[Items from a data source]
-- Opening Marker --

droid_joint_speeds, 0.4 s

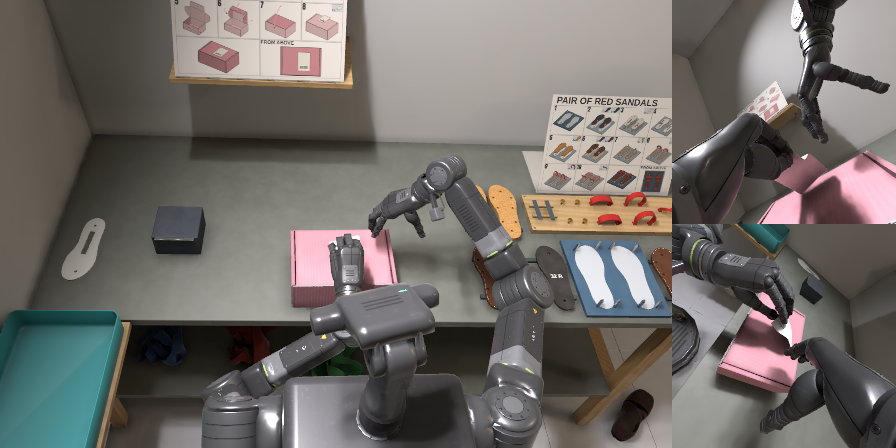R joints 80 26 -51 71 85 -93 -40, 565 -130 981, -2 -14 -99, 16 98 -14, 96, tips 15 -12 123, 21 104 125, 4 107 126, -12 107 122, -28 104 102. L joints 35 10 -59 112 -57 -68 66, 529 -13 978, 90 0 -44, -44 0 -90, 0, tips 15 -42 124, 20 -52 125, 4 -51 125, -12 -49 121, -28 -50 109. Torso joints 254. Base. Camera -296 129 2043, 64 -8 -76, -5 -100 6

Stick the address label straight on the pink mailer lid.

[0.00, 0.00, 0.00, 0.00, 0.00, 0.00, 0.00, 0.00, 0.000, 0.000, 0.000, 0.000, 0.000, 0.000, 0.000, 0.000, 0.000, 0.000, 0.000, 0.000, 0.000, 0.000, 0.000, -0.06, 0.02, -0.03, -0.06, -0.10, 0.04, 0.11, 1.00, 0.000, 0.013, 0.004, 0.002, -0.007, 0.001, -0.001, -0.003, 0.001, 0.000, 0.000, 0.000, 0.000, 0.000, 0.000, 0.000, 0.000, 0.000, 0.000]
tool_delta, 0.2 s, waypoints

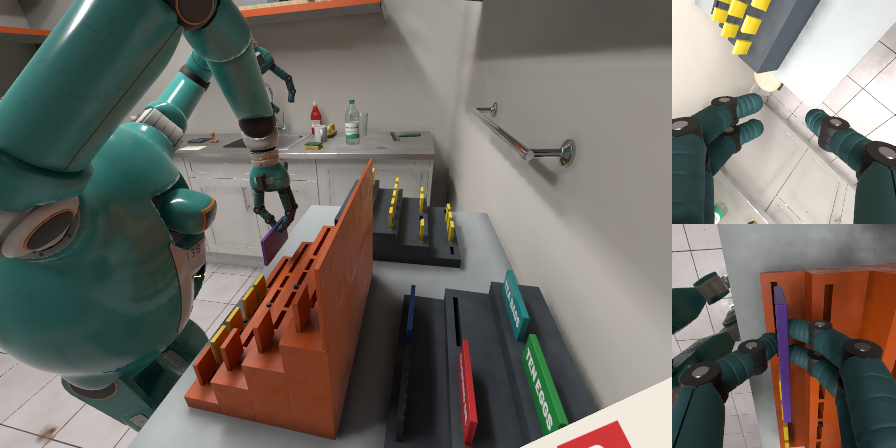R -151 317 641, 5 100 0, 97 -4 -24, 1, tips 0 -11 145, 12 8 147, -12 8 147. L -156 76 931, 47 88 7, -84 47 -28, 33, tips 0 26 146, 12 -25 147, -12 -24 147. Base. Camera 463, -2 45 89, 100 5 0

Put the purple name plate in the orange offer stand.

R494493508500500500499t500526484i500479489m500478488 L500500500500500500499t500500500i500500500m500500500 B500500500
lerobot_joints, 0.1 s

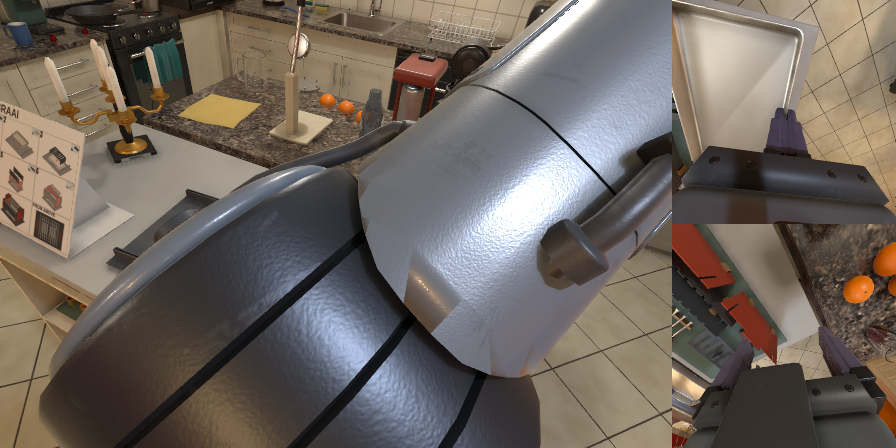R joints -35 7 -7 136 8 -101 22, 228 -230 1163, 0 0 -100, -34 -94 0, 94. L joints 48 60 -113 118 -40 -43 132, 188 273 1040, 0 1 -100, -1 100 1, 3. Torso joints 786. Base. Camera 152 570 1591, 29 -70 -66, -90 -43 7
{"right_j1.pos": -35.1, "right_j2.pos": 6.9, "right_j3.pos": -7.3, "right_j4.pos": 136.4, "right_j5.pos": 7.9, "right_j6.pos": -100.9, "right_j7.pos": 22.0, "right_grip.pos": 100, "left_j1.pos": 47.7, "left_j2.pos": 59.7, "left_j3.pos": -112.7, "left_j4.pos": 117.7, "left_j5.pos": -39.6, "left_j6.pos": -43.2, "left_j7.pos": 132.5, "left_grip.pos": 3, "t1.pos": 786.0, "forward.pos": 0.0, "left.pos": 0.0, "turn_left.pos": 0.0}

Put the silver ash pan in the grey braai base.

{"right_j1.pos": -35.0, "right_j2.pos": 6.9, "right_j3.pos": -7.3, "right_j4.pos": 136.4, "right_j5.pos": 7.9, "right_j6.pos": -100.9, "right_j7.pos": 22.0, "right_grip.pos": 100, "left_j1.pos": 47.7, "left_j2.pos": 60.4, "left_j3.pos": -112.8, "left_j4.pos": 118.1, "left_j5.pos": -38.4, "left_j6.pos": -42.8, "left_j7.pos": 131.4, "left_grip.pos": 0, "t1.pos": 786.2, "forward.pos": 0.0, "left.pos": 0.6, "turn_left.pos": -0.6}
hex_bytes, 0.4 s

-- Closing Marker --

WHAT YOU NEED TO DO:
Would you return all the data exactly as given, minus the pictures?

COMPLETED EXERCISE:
droid_joint_speeds, 0.4 s

R joints 80 26 -51 71 85 -93 -40, 565 -130 981, -2 -14 -99, 16 98 -14, 96, tips 15 -12 123, 21 104 125, 4 107 126, -12 107 122, -28 104 102. L joints 35 10 -59 112 -57 -68 66, 529 -13 978, 90 0 -44, -44 0 -90, 0, tips 15 -42 124, 20 -52 125, 4 -51 125, -12 -49 121, -28 -50 109. Torso joints 254. Base. Camera -296 129 2043, 64 -8 -76, -5 -100 6

Stick the address label straight on the pink mailer lid.

[0.00, 0.00, 0.00, 0.00, 0.00, 0.00, 0.00, 0.00, 0.000, 0.000, 0.000, 0.000, 0.000, 0.000, 0.000, 0.000, 0.000, 0.000, 0.000, 0.000, 0.000, 0.000, 0.000, -0.06, 0.02, -0.03, -0.06, -0.10, 0.04, 0.11, 1.00, 0.000, 0.013, 0.004, 0.002, -0.007, 0.001, -0.001, -0.003, 0.001, 0.000, 0.000, 0.000, 0.000, 0.000, 0.000, 0.000, 0.000, 0.000, 0.000]
tool_delta, 0.2 s, waypoints

R -151 317 641, 5 100 0, 97 -4 -24, 1, tips 0 -11 145, 12 8 147, -12 8 147. L -156 76 931, 47 88 7, -84 47 -28, 33, tips 0 26 146, 12 -25 147, -12 -24 147. Base. Camera 463, -2 45 89, 100 5 0

Put the purple name plate in the orange offer stand.

R494493508500500500499t500526484i500479489m500478488 L500500500500500500499t500500500i500500500m500500500 B500500500
lerobot_joints, 0.1 s

R joints -35 7 -7 136 8 -101 22, 228 -230 1163, 0 0 -100, -34 -94 0, 94. L joints 48 60 -113 118 -40 -43 132, 188 273 1040, 0 1 -100, -1 100 1, 3. Torso joints 786. Base. Camera 152 570 1591, 29 -70 -66, -90 -43 7
{"right_j1.pos": -35.1, "right_j2.pos": 6.9, "right_j3.pos": -7.3, "right_j4.pos": 136.4, "right_j5.pos": 7.9, "right_j6.pos": -100.9, "right_j7.pos": 22.0, "right_grip.pos": 100, "left_j1.pos": 47.7, "left_j2.pos": 59.7, "left_j3.pos": -112.7, "left_j4.pos": 117.7, "left_j5.pos": -39.6, "left_j6.pos": -43.2, "left_j7.pos": 132.5, "left_grip.pos": 3, "t1.pos": 786.0, "forward.pos": 0.0, "left.pos": 0.0, "turn_left.pos": 0.0}

Put the silver ash pan in the grey braai base.

{"right_j1.pos": -35.0, "right_j2.pos": 6.9, "right_j3.pos": -7.3, "right_j4.pos": 136.4, "right_j5.pos": 7.9, "right_j6.pos": -100.9, "right_j7.pos": 22.0, "right_grip.pos": 100, "left_j1.pos": 47.7, "left_j2.pos": 60.4, "left_j3.pos": -112.8, "left_j4.pos": 118.1, "left_j5.pos": -38.4, "left_j6.pos": -42.8, "left_j7.pos": 131.4, "left_grip.pos": 0, "t1.pos": 786.2, "forward.pos": 0.0, "left.pos": 0.6, "turn_left.pos": -0.6}
hex_bytes, 0.4 s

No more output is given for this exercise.